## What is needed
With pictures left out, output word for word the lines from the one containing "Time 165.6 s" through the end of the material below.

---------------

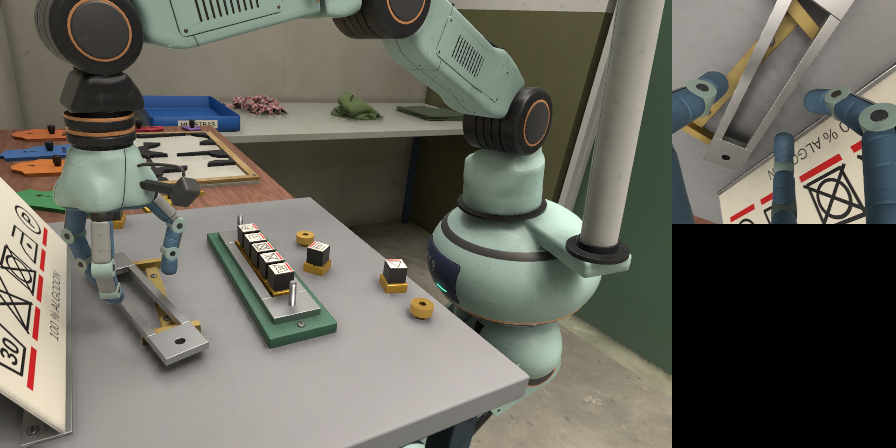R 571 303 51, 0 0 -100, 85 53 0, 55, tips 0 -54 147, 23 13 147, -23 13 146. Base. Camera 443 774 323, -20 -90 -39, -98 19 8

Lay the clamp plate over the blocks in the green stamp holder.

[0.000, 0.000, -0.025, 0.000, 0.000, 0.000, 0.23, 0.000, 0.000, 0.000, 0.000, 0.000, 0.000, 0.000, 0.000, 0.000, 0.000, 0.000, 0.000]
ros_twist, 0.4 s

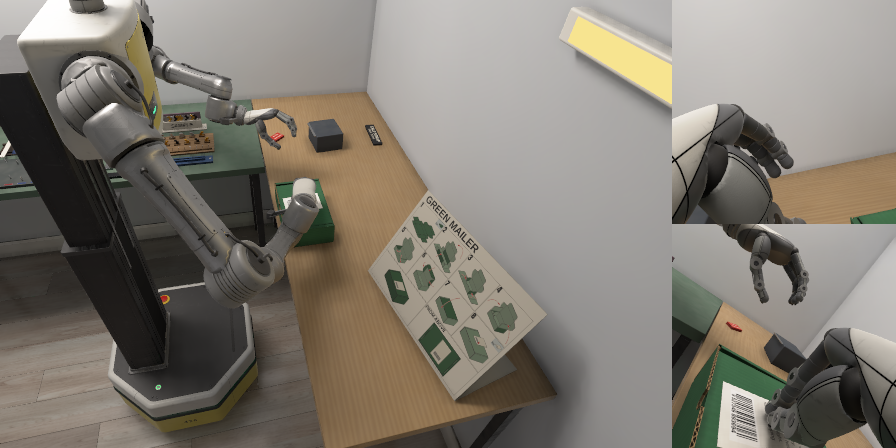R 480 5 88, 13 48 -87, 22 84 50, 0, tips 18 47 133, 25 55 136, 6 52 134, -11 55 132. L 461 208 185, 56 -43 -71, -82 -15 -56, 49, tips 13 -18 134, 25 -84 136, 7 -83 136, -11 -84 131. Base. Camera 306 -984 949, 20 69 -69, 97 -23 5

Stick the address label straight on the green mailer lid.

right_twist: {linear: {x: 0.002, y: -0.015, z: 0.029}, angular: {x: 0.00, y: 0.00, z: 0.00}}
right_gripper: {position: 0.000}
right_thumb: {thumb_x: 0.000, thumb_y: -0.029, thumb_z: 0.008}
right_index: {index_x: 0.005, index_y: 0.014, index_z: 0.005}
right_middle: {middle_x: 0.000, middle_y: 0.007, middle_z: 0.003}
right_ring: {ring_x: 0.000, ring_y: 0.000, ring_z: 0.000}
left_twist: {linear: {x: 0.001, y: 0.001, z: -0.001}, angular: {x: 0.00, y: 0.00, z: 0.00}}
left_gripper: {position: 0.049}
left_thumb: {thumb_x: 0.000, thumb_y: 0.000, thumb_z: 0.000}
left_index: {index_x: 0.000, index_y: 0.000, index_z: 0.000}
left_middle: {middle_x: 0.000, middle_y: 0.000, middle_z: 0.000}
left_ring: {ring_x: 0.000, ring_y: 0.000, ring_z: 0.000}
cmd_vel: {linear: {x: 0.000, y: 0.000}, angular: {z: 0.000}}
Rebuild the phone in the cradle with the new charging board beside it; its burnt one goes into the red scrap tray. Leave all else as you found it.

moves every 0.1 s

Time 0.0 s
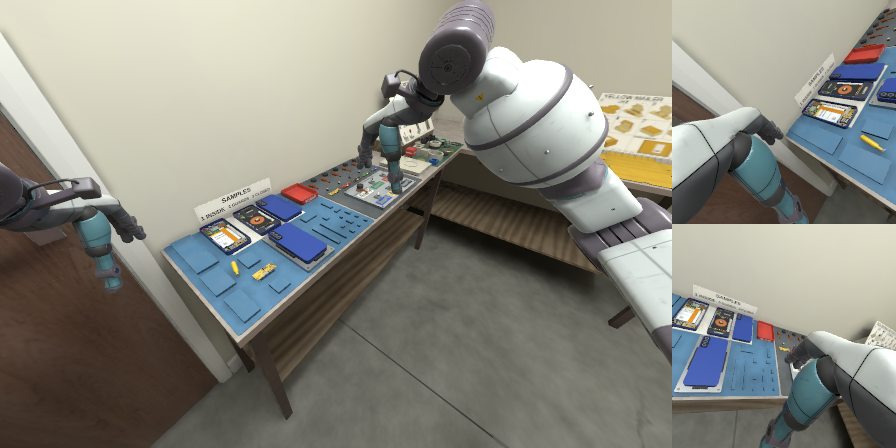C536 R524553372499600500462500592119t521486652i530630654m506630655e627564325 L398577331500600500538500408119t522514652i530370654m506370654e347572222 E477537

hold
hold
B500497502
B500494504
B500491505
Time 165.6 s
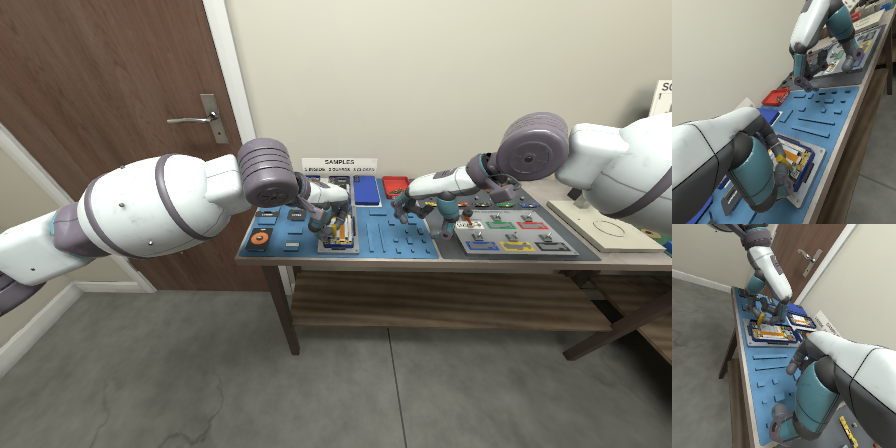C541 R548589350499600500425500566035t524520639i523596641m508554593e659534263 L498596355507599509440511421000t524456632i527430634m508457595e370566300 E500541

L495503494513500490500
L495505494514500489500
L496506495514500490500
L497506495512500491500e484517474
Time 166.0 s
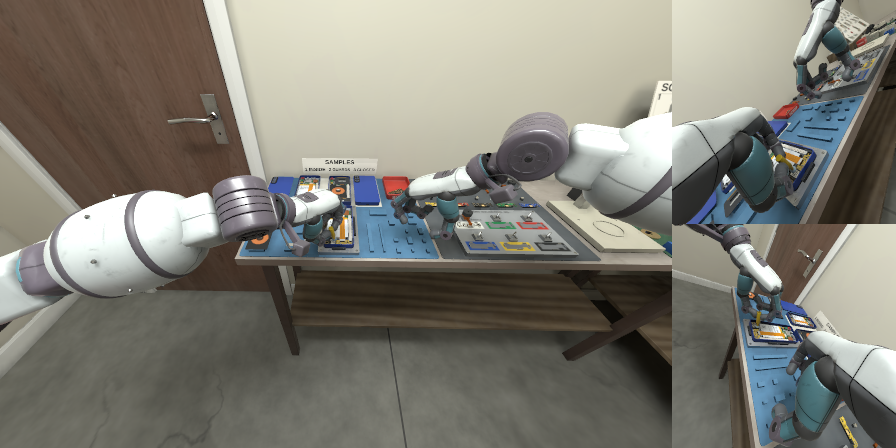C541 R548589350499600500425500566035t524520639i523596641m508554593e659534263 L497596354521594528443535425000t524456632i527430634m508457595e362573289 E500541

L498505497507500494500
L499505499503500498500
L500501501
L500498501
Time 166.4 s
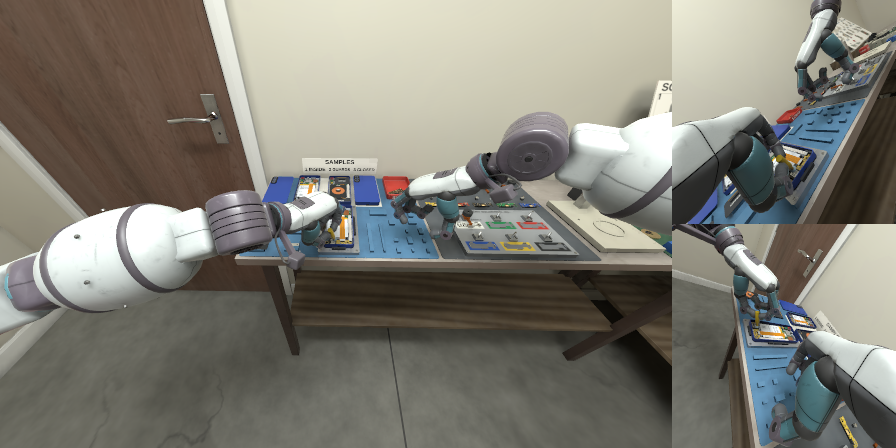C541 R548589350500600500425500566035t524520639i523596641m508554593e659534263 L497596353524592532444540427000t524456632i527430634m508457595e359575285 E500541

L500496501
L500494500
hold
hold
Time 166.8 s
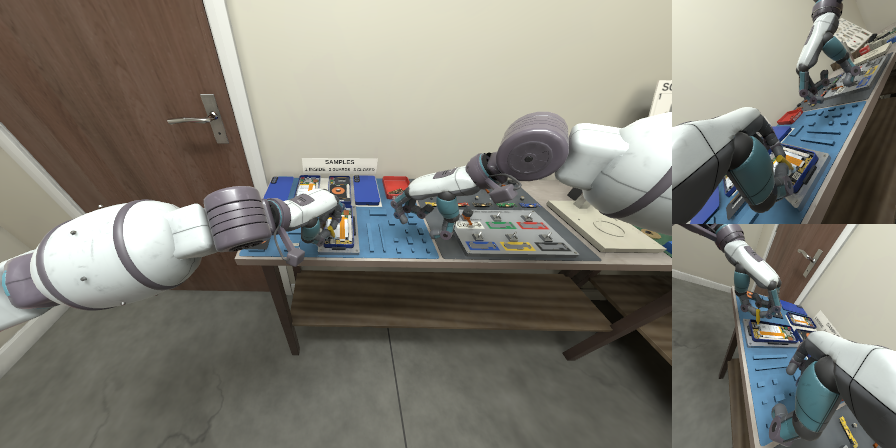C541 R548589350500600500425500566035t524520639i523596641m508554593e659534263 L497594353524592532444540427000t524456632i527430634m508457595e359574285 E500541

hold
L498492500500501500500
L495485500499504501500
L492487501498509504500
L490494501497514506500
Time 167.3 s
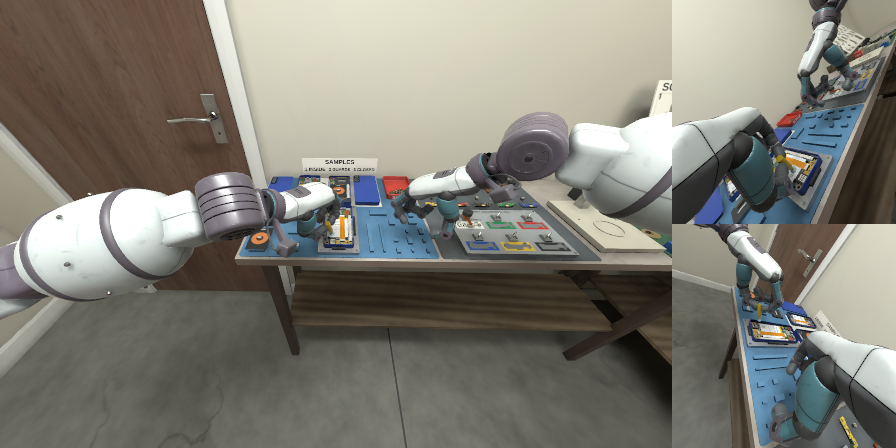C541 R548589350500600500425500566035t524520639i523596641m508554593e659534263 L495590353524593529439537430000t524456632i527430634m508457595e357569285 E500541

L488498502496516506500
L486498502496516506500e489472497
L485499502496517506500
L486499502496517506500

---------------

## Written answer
Time 165.6 s
C541 R548589350499600500425500566035t524520639i523596641m508554593e659534263 L498596355507599509440511421000t524456632i527430634m508457595e370566300 E500541

L495503494513500490500
L495505494514500489500
L496506495514500490500
L497506495512500491500e484517474
Time 166.0 s
C541 R548589350499600500425500566035t524520639i523596641m508554593e659534263 L497596354521594528443535425000t524456632i527430634m508457595e362573289 E500541

L498505497507500494500
L499505499503500498500
L500501501
L500498501
Time 166.4 s
C541 R548589350500600500425500566035t524520639i523596641m508554593e659534263 L497596353524592532444540427000t524456632i527430634m508457595e359575285 E500541

L500496501
L500494500
hold
hold
Time 166.8 s
C541 R548589350500600500425500566035t524520639i523596641m508554593e659534263 L497594353524592532444540427000t524456632i527430634m508457595e359574285 E500541

hold
L498492500500501500500
L495485500499504501500
L492487501498509504500
L490494501497514506500
Time 167.3 s
C541 R548589350500600500425500566035t524520639i523596641m508554593e659534263 L495590353524593529439537430000t524456632i527430634m508457595e357569285 E500541

L488498502496516506500
L486498502496516506500e489472497
L485499502496517506500
L486499502496517506500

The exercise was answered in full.